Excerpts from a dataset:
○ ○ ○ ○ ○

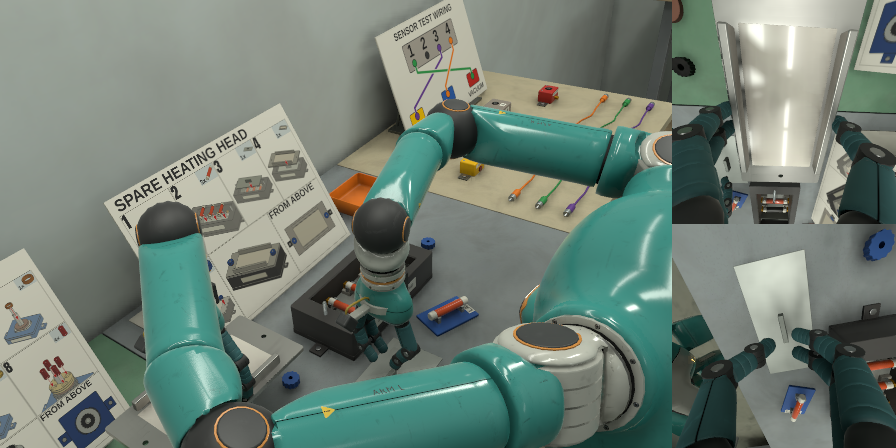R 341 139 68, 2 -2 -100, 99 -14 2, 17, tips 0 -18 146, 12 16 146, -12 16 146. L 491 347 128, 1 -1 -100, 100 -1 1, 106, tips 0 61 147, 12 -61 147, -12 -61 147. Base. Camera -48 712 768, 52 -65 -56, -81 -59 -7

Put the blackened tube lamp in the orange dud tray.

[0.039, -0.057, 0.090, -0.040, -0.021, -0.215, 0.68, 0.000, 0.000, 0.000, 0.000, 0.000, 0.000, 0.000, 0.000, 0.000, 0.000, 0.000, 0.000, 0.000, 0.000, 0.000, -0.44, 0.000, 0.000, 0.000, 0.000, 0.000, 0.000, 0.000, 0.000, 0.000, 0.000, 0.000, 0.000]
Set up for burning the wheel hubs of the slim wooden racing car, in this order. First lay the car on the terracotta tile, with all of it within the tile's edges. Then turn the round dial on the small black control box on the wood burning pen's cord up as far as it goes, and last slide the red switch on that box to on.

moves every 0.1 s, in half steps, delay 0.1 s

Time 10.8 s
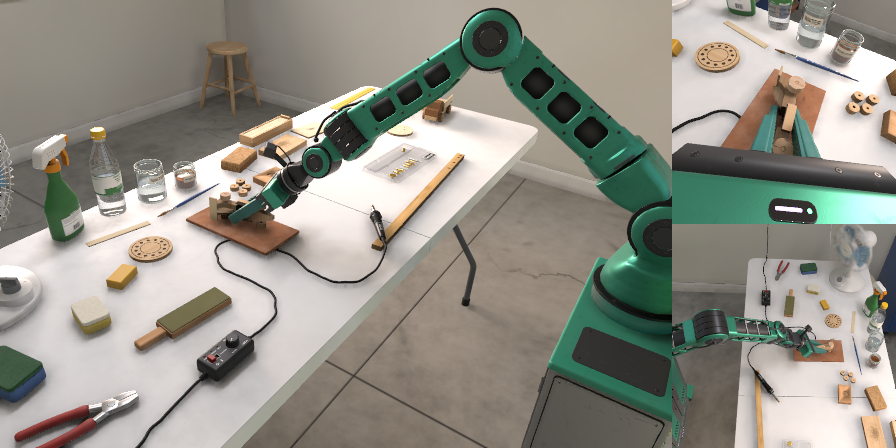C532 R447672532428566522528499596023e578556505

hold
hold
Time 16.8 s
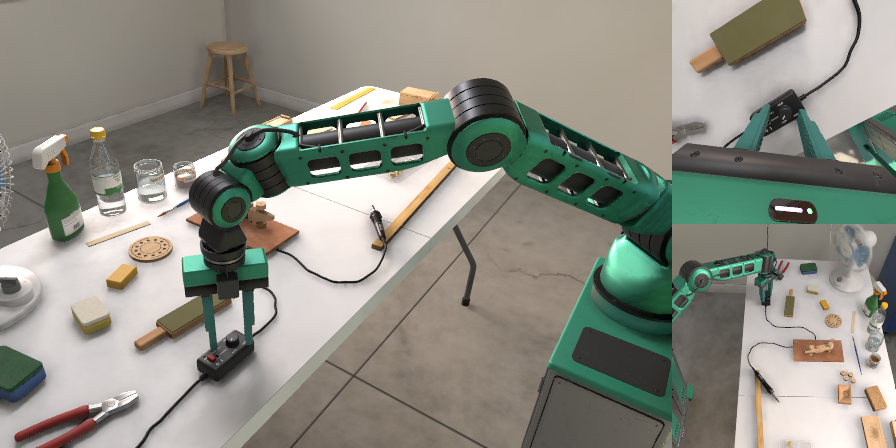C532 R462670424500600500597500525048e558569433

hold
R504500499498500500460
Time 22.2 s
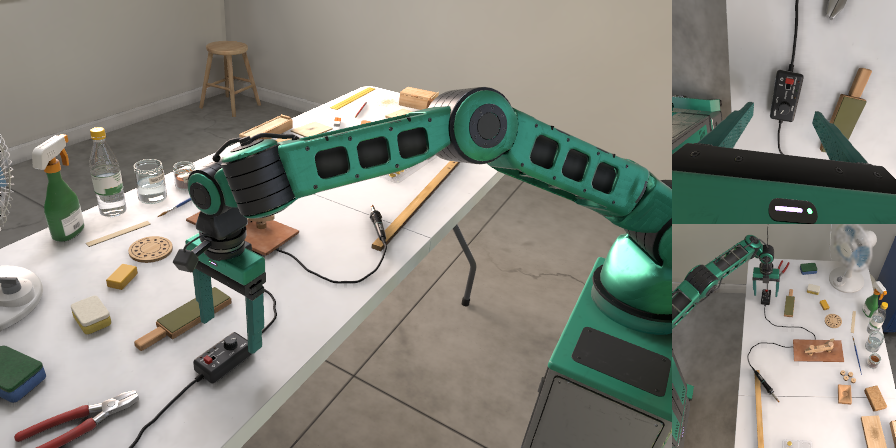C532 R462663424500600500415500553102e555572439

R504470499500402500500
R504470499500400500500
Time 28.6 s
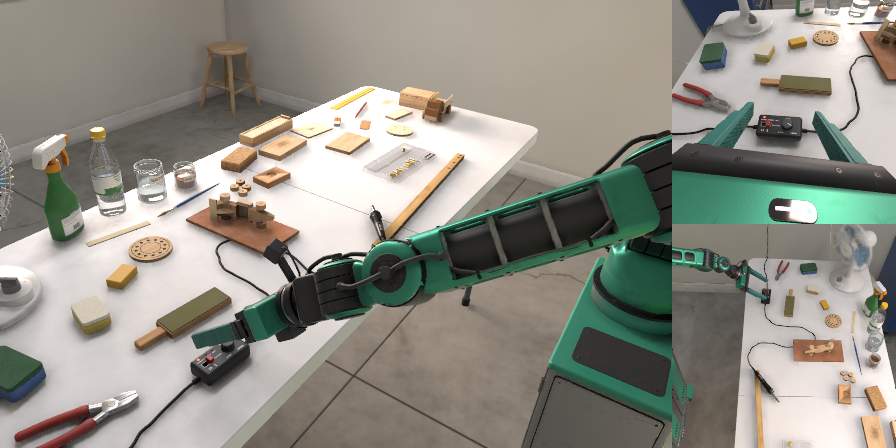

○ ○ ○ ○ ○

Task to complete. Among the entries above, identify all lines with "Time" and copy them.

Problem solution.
Time 10.8 s
Time 16.8 s
Time 22.2 s
Time 28.6 s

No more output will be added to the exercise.